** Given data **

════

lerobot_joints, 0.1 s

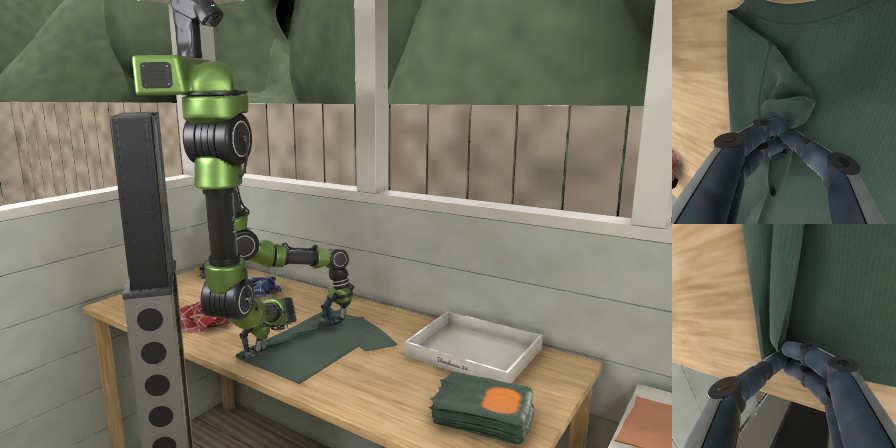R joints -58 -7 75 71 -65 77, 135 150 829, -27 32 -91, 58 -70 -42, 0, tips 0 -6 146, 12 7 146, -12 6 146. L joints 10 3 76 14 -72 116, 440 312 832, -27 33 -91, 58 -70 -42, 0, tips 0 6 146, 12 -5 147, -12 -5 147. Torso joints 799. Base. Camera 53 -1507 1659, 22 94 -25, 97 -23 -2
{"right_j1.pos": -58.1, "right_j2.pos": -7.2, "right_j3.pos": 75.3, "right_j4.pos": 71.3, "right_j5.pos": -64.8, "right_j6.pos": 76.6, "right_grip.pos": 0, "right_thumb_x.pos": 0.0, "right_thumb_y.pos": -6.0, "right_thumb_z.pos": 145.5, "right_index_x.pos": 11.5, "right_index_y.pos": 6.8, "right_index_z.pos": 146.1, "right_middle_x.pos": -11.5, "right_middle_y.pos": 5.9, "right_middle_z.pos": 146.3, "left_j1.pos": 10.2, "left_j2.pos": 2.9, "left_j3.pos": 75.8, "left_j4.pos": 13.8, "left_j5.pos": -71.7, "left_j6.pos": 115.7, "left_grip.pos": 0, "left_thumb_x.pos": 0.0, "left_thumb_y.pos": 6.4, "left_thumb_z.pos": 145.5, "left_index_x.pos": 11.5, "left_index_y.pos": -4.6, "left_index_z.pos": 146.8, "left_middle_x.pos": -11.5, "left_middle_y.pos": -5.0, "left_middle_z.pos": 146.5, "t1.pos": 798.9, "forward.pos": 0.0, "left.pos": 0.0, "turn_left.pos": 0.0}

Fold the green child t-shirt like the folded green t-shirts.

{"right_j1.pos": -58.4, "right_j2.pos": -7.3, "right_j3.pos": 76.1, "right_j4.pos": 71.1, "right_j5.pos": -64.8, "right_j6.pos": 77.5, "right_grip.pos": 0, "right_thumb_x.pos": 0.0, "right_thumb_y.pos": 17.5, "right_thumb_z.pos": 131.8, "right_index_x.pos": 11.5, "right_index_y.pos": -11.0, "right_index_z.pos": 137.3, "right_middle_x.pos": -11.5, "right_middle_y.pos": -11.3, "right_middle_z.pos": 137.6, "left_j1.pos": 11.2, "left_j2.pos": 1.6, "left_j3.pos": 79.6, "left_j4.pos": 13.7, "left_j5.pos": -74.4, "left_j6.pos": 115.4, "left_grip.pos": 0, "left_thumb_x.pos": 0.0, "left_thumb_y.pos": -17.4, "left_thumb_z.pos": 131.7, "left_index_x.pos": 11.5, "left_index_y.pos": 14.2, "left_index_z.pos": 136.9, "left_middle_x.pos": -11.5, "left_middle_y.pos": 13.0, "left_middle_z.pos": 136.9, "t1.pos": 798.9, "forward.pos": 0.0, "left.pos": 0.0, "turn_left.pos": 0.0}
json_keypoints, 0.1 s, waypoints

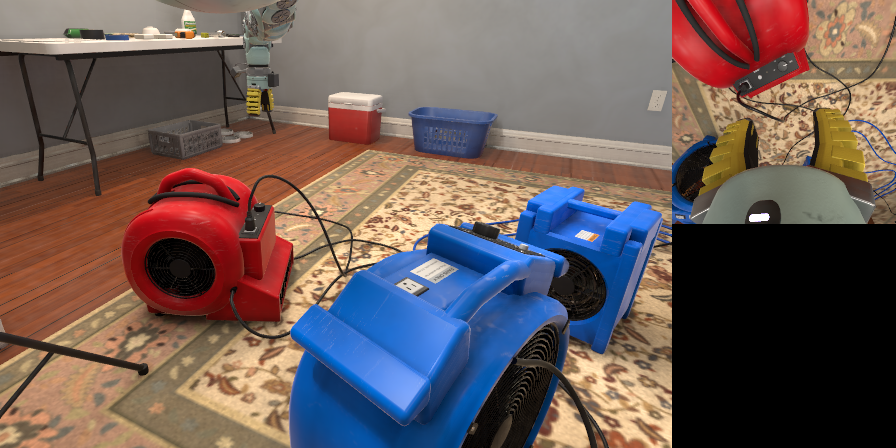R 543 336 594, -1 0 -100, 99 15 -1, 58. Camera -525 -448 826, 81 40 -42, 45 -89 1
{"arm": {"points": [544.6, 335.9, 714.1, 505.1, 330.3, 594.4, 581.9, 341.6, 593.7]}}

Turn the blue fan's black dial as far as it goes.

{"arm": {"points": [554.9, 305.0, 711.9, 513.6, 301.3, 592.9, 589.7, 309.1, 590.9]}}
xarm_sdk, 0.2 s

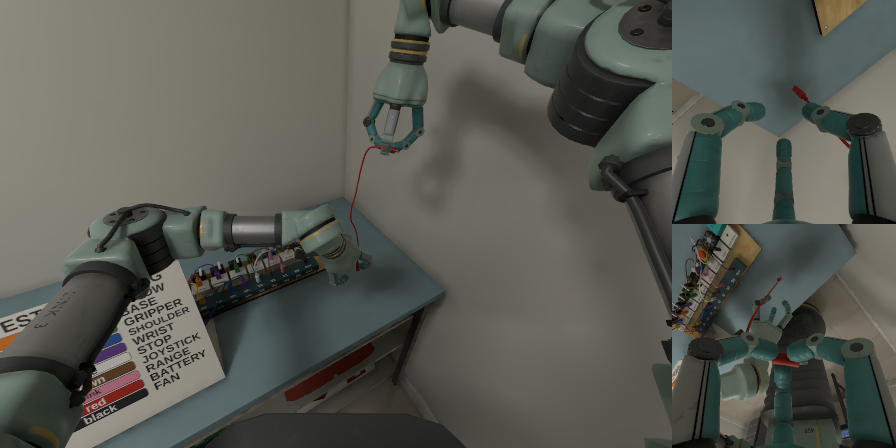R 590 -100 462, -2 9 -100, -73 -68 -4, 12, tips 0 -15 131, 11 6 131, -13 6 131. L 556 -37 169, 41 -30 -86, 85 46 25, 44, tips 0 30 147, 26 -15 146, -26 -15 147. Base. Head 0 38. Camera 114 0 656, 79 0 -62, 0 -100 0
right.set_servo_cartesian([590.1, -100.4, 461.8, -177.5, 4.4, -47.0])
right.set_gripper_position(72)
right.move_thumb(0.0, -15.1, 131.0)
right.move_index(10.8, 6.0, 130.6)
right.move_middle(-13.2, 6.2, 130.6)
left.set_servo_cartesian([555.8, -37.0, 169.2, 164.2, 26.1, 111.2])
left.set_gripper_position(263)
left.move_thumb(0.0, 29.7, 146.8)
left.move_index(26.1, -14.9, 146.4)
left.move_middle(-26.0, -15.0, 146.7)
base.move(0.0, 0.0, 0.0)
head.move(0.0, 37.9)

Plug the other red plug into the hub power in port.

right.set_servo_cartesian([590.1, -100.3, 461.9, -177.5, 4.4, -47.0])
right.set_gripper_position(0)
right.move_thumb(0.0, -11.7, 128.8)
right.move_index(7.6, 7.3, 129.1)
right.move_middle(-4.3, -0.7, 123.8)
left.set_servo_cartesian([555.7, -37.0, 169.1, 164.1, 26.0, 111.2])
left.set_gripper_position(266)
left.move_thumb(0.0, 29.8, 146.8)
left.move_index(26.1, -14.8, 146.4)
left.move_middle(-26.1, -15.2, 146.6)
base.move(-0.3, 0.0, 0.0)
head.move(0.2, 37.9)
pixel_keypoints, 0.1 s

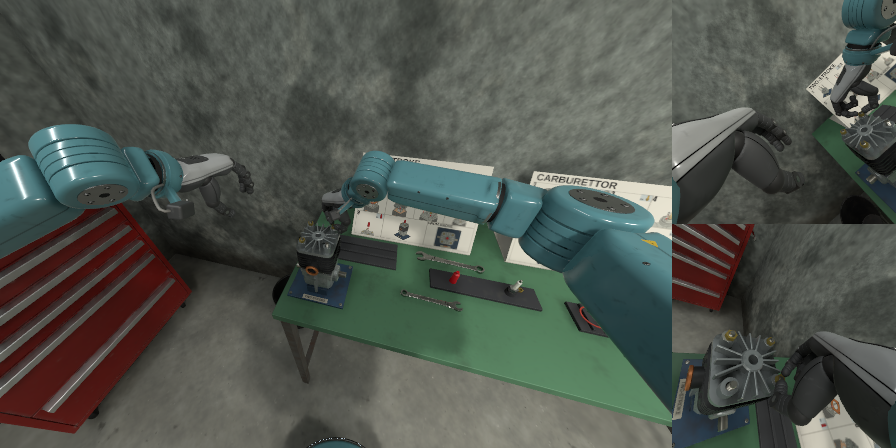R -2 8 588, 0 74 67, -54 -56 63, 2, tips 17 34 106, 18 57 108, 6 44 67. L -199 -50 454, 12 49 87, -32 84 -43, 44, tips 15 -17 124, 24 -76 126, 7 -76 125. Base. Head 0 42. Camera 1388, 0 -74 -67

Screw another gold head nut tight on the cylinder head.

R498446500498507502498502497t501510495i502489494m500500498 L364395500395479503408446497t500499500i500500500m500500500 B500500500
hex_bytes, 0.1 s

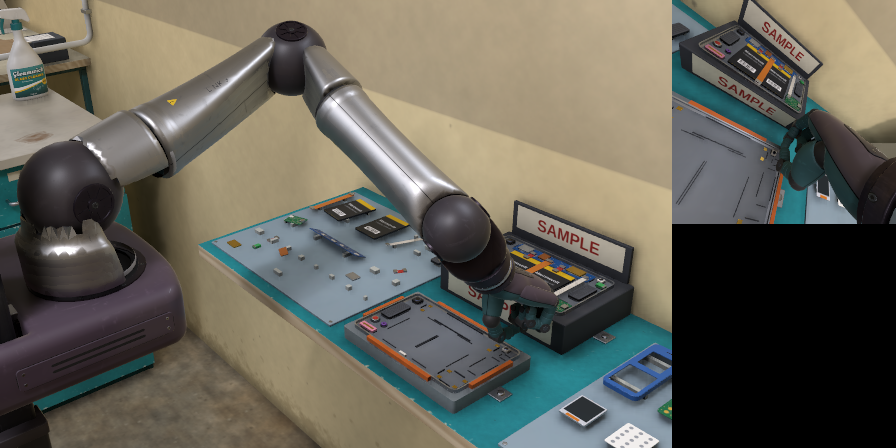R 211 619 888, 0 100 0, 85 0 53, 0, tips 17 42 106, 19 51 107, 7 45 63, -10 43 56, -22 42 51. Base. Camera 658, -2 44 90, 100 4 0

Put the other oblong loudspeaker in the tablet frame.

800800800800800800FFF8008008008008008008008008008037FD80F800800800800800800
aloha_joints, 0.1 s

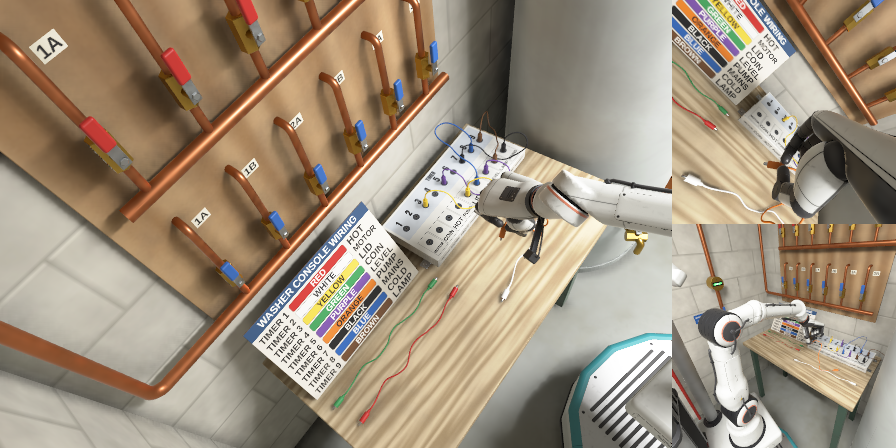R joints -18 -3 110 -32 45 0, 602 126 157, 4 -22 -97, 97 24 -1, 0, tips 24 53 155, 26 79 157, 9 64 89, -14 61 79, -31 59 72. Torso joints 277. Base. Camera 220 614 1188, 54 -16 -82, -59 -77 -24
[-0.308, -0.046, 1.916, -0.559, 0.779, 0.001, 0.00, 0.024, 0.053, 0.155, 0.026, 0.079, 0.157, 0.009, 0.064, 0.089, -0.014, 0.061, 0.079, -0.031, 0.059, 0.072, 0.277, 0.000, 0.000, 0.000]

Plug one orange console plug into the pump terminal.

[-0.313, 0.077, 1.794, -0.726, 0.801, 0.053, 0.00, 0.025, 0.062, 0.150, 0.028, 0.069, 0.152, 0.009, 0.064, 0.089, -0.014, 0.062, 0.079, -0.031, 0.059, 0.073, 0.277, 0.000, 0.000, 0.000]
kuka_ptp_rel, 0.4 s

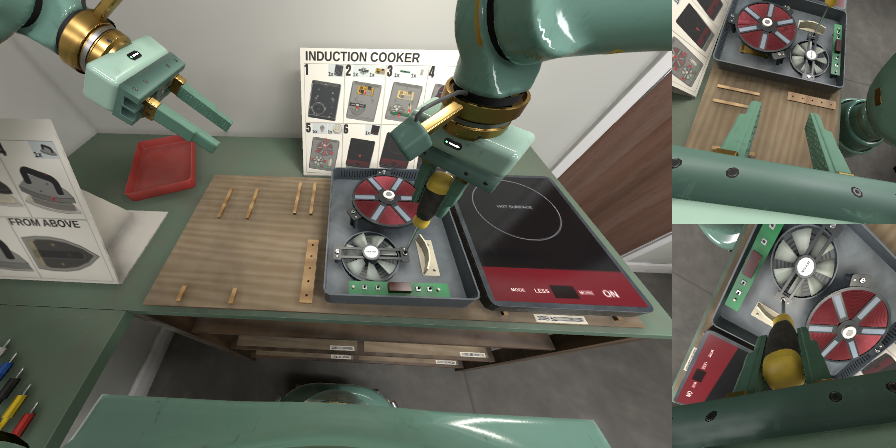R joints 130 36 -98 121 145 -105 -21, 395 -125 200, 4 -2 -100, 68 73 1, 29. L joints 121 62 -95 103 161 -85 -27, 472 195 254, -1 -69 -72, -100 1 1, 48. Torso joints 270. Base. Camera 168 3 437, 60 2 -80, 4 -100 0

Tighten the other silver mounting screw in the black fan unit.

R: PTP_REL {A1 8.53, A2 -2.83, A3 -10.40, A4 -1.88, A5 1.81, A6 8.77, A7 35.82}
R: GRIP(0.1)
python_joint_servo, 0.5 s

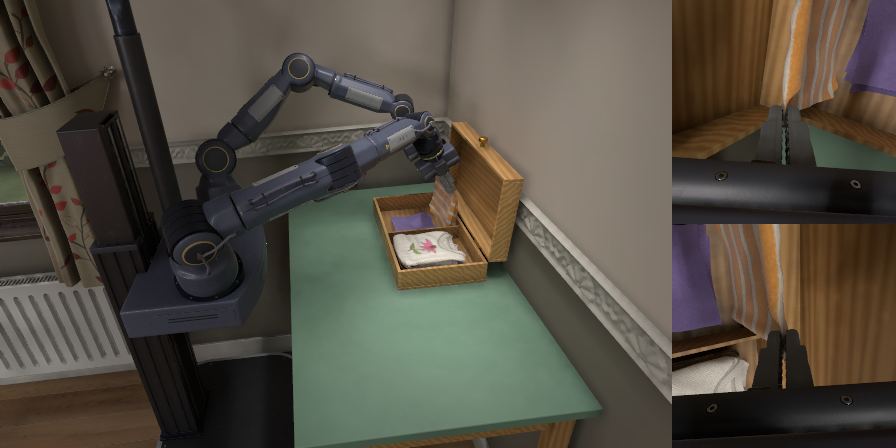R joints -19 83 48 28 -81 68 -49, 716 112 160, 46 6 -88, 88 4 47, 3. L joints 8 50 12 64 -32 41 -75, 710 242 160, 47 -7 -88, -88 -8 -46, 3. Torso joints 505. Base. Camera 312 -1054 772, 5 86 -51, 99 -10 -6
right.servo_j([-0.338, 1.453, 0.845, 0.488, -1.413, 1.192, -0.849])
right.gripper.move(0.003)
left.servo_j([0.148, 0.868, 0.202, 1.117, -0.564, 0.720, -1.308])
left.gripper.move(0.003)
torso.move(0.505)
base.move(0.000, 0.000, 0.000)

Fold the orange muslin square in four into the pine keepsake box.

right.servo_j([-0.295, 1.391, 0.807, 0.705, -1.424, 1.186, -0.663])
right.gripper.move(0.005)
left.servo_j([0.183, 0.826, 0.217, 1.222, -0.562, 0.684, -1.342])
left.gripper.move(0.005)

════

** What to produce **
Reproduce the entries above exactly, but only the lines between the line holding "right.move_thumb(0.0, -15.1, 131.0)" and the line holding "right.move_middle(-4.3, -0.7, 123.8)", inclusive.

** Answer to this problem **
right.move_thumb(0.0, -15.1, 131.0)
right.move_index(10.8, 6.0, 130.6)
right.move_middle(-13.2, 6.2, 130.6)
left.set_servo_cartesian([555.8, -37.0, 169.2, 164.2, 26.1, 111.2])
left.set_gripper_position(263)
left.move_thumb(0.0, 29.7, 146.8)
left.move_index(26.1, -14.9, 146.4)
left.move_middle(-26.0, -15.0, 146.7)
base.move(0.0, 0.0, 0.0)
head.move(0.0, 37.9)

Plug the other red plug into the hub power in port.

right.set_servo_cartesian([590.1, -100.3, 461.9, -177.5, 4.4, -47.0])
right.set_gripper_position(0)
right.move_thumb(0.0, -11.7, 128.8)
right.move_index(7.6, 7.3, 129.1)
right.move_middle(-4.3, -0.7, 123.8)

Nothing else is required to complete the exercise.